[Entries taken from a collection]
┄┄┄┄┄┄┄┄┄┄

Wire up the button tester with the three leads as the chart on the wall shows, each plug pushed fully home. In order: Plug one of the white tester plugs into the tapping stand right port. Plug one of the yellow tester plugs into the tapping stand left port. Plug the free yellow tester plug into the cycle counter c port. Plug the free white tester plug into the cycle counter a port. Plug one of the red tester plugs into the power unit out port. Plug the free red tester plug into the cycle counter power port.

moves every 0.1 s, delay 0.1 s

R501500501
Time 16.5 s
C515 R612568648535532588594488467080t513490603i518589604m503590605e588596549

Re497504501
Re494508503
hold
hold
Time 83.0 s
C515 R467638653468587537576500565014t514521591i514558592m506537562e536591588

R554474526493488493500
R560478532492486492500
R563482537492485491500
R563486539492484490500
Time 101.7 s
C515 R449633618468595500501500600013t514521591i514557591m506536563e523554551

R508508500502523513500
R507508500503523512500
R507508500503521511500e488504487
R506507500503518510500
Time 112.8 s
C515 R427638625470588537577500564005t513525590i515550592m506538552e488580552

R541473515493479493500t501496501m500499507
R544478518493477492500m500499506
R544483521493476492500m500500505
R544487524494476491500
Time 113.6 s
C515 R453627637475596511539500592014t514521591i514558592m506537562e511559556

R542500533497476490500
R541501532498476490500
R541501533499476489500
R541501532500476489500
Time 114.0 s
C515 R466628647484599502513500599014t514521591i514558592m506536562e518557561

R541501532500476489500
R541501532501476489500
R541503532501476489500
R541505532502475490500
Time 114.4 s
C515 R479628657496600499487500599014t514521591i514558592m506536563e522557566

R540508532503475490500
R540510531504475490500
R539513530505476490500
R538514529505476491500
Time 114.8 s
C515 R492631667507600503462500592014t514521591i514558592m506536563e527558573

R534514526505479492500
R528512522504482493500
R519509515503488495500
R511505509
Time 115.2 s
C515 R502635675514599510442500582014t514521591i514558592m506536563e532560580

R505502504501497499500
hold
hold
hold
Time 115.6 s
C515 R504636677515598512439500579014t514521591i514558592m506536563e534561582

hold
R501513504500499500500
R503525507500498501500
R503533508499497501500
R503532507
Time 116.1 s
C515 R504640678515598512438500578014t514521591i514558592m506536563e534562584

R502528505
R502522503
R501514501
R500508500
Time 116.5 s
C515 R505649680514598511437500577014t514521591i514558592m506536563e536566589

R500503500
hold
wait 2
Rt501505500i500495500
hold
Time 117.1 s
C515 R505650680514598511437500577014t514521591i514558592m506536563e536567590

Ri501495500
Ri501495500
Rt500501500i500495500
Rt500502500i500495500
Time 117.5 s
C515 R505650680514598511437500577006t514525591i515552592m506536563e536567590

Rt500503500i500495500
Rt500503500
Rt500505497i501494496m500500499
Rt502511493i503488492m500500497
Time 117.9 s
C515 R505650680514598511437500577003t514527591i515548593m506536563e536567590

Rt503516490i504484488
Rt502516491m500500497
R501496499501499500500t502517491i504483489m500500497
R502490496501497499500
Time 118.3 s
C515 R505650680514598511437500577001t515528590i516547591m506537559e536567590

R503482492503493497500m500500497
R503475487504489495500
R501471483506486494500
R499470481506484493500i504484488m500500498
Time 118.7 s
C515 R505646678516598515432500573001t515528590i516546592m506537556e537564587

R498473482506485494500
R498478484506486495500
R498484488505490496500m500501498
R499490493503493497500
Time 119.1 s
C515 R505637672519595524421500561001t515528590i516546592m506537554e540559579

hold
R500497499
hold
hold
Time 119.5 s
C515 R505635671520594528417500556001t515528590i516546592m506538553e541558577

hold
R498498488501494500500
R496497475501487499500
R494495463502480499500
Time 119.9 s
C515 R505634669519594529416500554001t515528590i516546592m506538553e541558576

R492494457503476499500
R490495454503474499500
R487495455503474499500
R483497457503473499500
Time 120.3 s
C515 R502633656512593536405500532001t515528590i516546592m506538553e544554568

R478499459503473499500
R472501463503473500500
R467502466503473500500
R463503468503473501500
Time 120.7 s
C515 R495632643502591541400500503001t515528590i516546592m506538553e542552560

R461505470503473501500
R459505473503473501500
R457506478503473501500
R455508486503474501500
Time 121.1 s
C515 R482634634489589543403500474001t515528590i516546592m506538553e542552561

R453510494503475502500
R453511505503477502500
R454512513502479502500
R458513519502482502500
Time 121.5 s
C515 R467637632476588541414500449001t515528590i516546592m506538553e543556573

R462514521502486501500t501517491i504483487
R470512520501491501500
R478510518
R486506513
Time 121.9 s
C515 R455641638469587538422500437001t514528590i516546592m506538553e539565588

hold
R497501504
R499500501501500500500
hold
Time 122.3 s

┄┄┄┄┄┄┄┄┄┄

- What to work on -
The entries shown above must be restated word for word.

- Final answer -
Wire up the button tester with the three leads as the chart on the wall shows, each plug pushed fully home. In order: Plug one of the white tester plugs into the tapping stand right port. Plug one of the yellow tester plugs into the tapping stand left port. Plug the free yellow tester plug into the cycle counter c port. Plug the free white tester plug into the cycle counter a port. Plug one of the red tester plugs into the power unit out port. Plug the free red tester plug into the cycle counter power port.

moves every 0.1 s, delay 0.1 s

R501500501
Time 16.5 s
C515 R612568648535532588594488467080t513490603i518589604m503590605e588596549

Re497504501
Re494508503
hold
hold
Time 83.0 s
C515 R467638653468587537576500565014t514521591i514558592m506537562e536591588

R554474526493488493500
R560478532492486492500
R563482537492485491500
R563486539492484490500
Time 101.7 s
C515 R449633618468595500501500600013t514521591i514557591m506536563e523554551

R508508500502523513500
R507508500503523512500
R507508500503521511500e488504487
R506507500503518510500
Time 112.8 s
C515 R427638625470588537577500564005t513525590i515550592m506538552e488580552

R541473515493479493500t501496501m500499507
R544478518493477492500m500499506
R544483521493476492500m500500505
R544487524494476491500
Time 113.6 s
C515 R453627637475596511539500592014t514521591i514558592m506537562e511559556

R542500533497476490500
R541501532498476490500
R541501533499476489500
R541501532500476489500
Time 114.0 s
C515 R466628647484599502513500599014t514521591i514558592m506536562e518557561

R541501532500476489500
R541501532501476489500
R541503532501476489500
R541505532502475490500
Time 114.4 s
C515 R479628657496600499487500599014t514521591i514558592m506536563e522557566

R540508532503475490500
R540510531504475490500
R539513530505476490500
R538514529505476491500
Time 114.8 s
C515 R492631667507600503462500592014t514521591i514558592m506536563e527558573

R534514526505479492500
R528512522504482493500
R519509515503488495500
R511505509
Time 115.2 s
C515 R502635675514599510442500582014t514521591i514558592m506536563e532560580

R505502504501497499500
hold
hold
hold
Time 115.6 s
C515 R504636677515598512439500579014t514521591i514558592m506536563e534561582

hold
R501513504500499500500
R503525507500498501500
R503533508499497501500
R503532507
Time 116.1 s
C515 R504640678515598512438500578014t514521591i514558592m506536563e534562584

R502528505
R502522503
R501514501
R500508500
Time 116.5 s
C515 R505649680514598511437500577014t514521591i514558592m506536563e536566589

R500503500
hold
wait 2
Rt501505500i500495500
hold
Time 117.1 s
C515 R505650680514598511437500577014t514521591i514558592m506536563e536567590

Ri501495500
Ri501495500
Rt500501500i500495500
Rt500502500i500495500
Time 117.5 s
C515 R505650680514598511437500577006t514525591i515552592m506536563e536567590

Rt500503500i500495500
Rt500503500
Rt500505497i501494496m500500499
Rt502511493i503488492m500500497
Time 117.9 s
C515 R505650680514598511437500577003t514527591i515548593m506536563e536567590

Rt503516490i504484488
Rt502516491m500500497
R501496499501499500500t502517491i504483489m500500497
R502490496501497499500
Time 118.3 s
C515 R505650680514598511437500577001t515528590i516547591m506537559e536567590

R503482492503493497500m500500497
R503475487504489495500
R501471483506486494500
R499470481506484493500i504484488m500500498
Time 118.7 s
C515 R505646678516598515432500573001t515528590i516546592m506537556e537564587

R498473482506485494500
R498478484506486495500
R498484488505490496500m500501498
R499490493503493497500
Time 119.1 s
C515 R505637672519595524421500561001t515528590i516546592m506537554e540559579

hold
R500497499
hold
hold
Time 119.5 s
C515 R505635671520594528417500556001t515528590i516546592m506538553e541558577

hold
R498498488501494500500
R496497475501487499500
R494495463502480499500
Time 119.9 s
C515 R505634669519594529416500554001t515528590i516546592m506538553e541558576

R492494457503476499500
R490495454503474499500
R487495455503474499500
R483497457503473499500
Time 120.3 s
C515 R502633656512593536405500532001t515528590i516546592m506538553e544554568

R478499459503473499500
R472501463503473500500
R467502466503473500500
R463503468503473501500
Time 120.7 s
C515 R495632643502591541400500503001t515528590i516546592m506538553e542552560

R461505470503473501500
R459505473503473501500
R457506478503473501500
R455508486503474501500
Time 121.1 s
C515 R482634634489589543403500474001t515528590i516546592m506538553e542552561

R453510494503475502500
R453511505503477502500
R454512513502479502500
R458513519502482502500
Time 121.5 s
C515 R467637632476588541414500449001t515528590i516546592m506538553e543556573

R462514521502486501500t501517491i504483487
R470512520501491501500
R478510518
R486506513
Time 121.9 s
C515 R455641638469587538422500437001t514528590i516546592m506538553e539565588

hold
R497501504
R499500501501500500500
hold
Time 122.3 s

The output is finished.